Decision Tree Analysis is a basic, predictive modeling tool that has applications spanning a variety of different areas. Generally, decision trees are built via an algorithmic strategy that identifies methods to split a data set based on different conditions. It’s among the most commonly used and useful techniques for supervised learning. It is a non-parametric supervised learning method used for both regression and classification. The aim is creating a design that predicts the value of a target adjustable by learning simple decision rules inferred from the data features.

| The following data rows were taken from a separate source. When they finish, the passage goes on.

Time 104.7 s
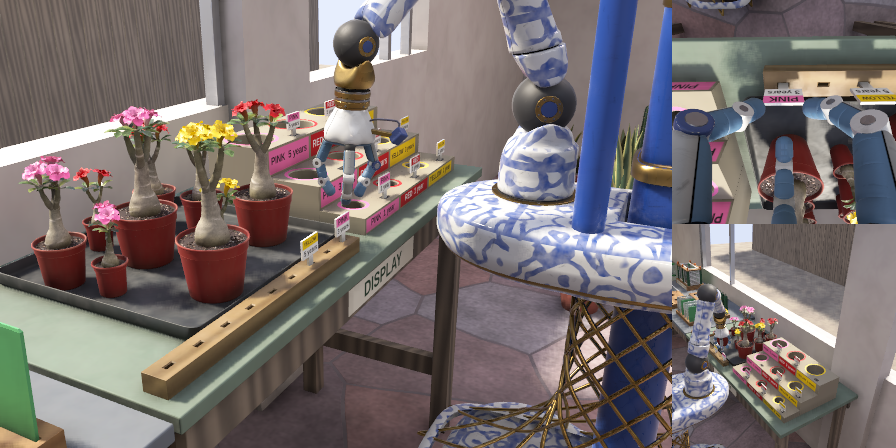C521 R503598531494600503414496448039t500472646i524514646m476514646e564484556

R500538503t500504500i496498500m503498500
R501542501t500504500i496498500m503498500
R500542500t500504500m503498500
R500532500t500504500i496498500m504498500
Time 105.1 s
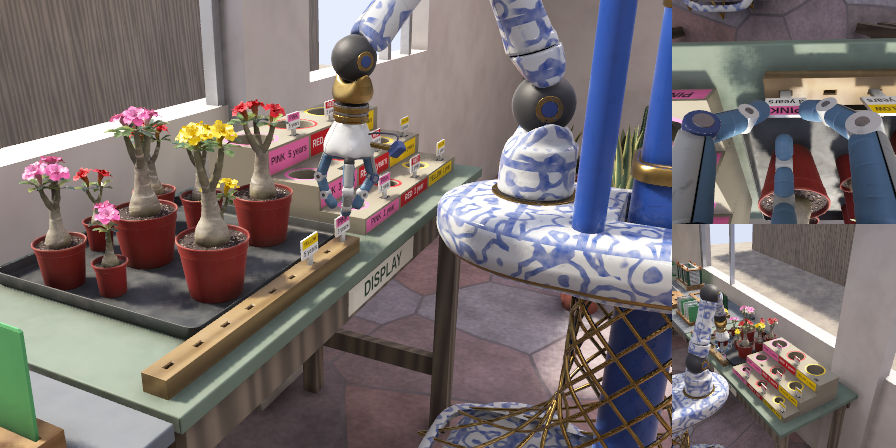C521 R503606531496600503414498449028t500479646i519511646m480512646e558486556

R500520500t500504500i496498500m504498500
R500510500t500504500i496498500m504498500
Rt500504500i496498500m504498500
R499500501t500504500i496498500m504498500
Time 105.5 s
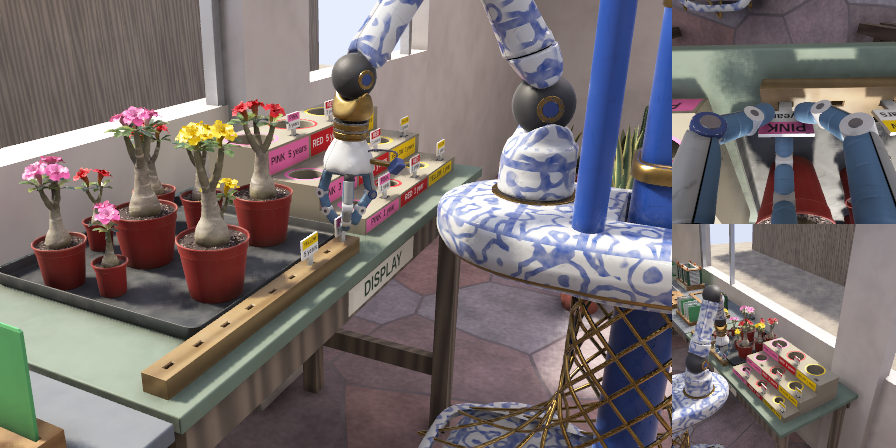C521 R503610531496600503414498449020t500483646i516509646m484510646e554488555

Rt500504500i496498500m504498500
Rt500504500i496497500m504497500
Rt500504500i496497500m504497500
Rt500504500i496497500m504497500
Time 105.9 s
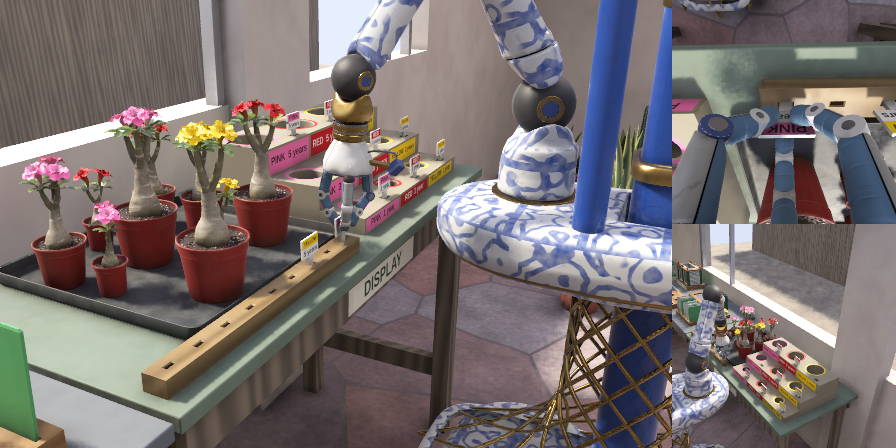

The decision rules are in the form of if-then-else statements. The deeper the tree, the much more complicated the rules and fitter the model.
Terminologies used in Decision tree:
- Instances – attributes that define the input.
- Attributes – it defines an instance.
- Concept – a function used to map an input to output.
- Target Concept – the result of the input i.e. the actual answer.
- Candidate Concept – it is a concept that we think is the actual target concept.
- Hypothesis Class – Set of all the possible functions.
- Sample – A set of inputs with a label, also known as the training set.
- Testing Set – used to test the candidate concept and determine its performance.
A decision tree is a tree-like graph with nodes that represent the location where we pick an attribute, edges represent the answer to the question and the leaves represent the real output or class label. They’re used in non-linear decision making with a simple linear decision surface.
Decision trees classify the cases by sorting them down the tree in the root to several leaf nodes, the leaf node providing the classification of the cases. Each and every node in the tree functions as a test case for some attribute, and every edge descending out of that node corresponds to 1 of the possible output to the test case. This procedure is recursive in nature and is repeated for each subtree rooted at the new nodes.
Constructing a Decision Tree:
A tree could be “learned” by splitting the resource set into subsets depending on an attribute value test. This procedure is repeated on every derived subset in a recursive manner known as recursive partitioning. The recursion is completed once all the subset at a node has the same value as of the target variable, or when splitting no longer adds worth to the predictions. The construction of decision tree classifier doesn’t involve any domain knowledge or parameter setting, and thus is appropriate for exploratory knowledge discovery. Decision trees are able to handle high dimensional data. A decision tree classifier has good accuracy. Decision tree induction is a normal inductive strategy to learn knowledge on classification.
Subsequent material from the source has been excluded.